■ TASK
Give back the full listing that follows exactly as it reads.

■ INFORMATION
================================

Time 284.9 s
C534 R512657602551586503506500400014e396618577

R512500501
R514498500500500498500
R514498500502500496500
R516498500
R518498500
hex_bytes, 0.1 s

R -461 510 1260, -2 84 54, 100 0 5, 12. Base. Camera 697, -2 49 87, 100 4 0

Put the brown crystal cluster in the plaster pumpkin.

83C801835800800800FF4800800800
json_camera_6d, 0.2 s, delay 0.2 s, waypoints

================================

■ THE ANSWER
Time 284.9 s
C534 R512657602551586503506500400014e396618577

R512500501
R514498500500500498500
R514498500502500496500
R516498500
R518498500
hex_bytes, 0.1 s

R -461 510 1260, -2 84 54, 100 0 5, 12. Base. Camera 697, -2 49 87, 100 4 0

Put the brown crystal cluster in the plaster pumpkin.

83C801835800800800FF4800800800
json_camera_6d, 0.2 s, delay 0.2 s, waypoints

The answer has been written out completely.